Personal information
- Date of birth: 10 April 1970 (age 55)
- Place of birth: Castello di Cisterna, Italy
- Height: 1.83 m (6 ft 0 in)
- Position: Forward

Team information
- Current team: FC Séville (technical collaborator)

Senior career*
- Years: Team / Apps / (Gls)
- 1987–1991: Empoli / 73 / (11)
- 1991: Bari / 7 / (0)
- 1991–1992: Modena / 24 / (3)
- 1992–1995: Ancona / 93 / (24)
- 1995–1996: Piacenza / 33 / (14)
- 1996–1997: Napoli / 33 / (7)
- 1997–2000: Atalanta / 101 / (40)
- 2000–2003: Piacenza / 71 / (25)
- 2003: Como / 16 / (5)
- 2002–2005: Genoa / 73 / (13)
- Total:  / 523 / (142)

Managerial career
- 2006: Biellese
- 2007: Biellese
- 2007: Sangiovannese

= Nicola Caccia =

Italian footballer

Nicola Caccia (born 10 April 1970) is an Italian former professional footballer who played as a forward.

==Playing career==
Caccia made his breakthrough with the Tuscan club Empoli, where he made his first team debut at the age of 17. Following brief stints with Bari and Modena, Caccia rose to prominence with Ancona, which resulted in a transfer to Piacenza in Serie A in the summer of 1995.

Caccia scored 14 goals in Serie A for Piacenza, and was one of the main surprises in the 1995–96 Serie A season.

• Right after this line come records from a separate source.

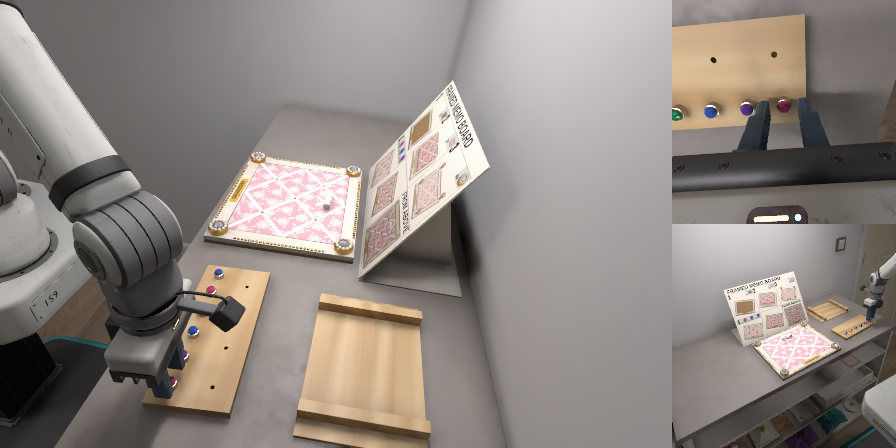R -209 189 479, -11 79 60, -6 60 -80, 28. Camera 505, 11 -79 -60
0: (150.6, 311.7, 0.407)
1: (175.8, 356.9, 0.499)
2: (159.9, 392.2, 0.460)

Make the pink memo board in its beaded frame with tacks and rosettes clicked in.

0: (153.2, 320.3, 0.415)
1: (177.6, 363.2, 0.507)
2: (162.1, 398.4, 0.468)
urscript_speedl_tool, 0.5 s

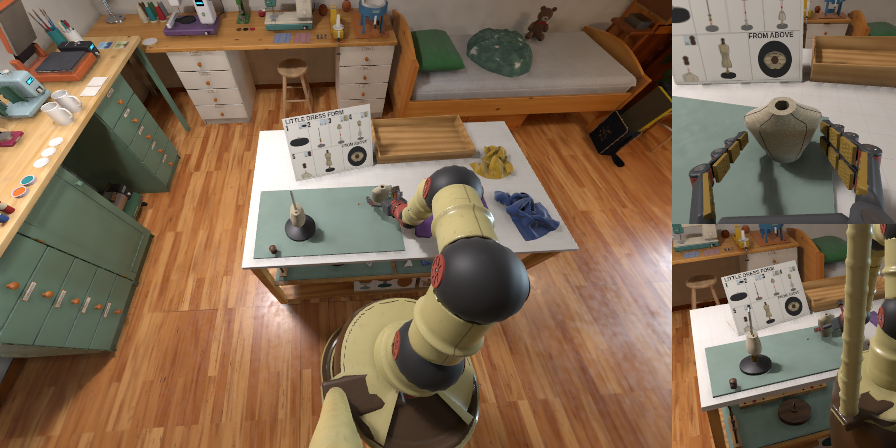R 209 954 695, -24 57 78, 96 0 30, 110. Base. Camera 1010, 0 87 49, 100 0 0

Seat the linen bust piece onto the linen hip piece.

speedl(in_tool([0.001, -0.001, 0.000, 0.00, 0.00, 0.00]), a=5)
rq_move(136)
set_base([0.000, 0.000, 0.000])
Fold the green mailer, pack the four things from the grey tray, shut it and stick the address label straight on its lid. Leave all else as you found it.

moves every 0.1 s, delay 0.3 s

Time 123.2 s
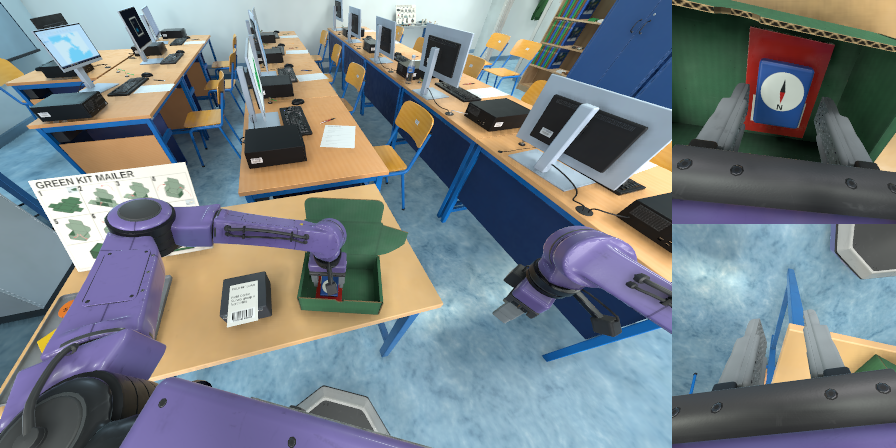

Napoli was a bigger club than Piacenza, and had suffered from a lack of goals scored ever since Daniel Fonseca left a couple of years earlier. Caccia was Napoli's main signing in the summer of 1996, but despite being club topscorer, failed to impress with merely seven goals. Instead, Atalanta bought Caccia as replacement for Filippo Inzaghi. In three seasons with the Bergamo club, Caccia scored 40 goals, albeit the final two seasons were spent in Serie B, since Atalanta were relegated in 1998.

Caccia then moved back to Piacenza, where he had a pretty good goals per game ratio, but also were tested positive for doping, leading to a six-month suspension. Caccia was not fired by Piacenza and played there until 2003, before joining Como, before finishing his career at Genoa.

==Coaching career==
In July 2006 Caccia took charge of Serie C2 club Biellese; after being sacked in September 2006 and reappointed back in January 2007, he however failed to save his team from relegation.

In July 2007 he was named new head coach of Serie C1 club Sangiovannese, but dismissed in October due to poor results.

In July 2011 he accepted an offer to work as assistant coach of Livorno under Walter Novellino and successively Nicola Madonna. In July 2012 he was called by Vincenzo Montella to work alongside him as new technical collaborator of Fiorentina.

In 2014, he obtained a UEFA Pro Licence.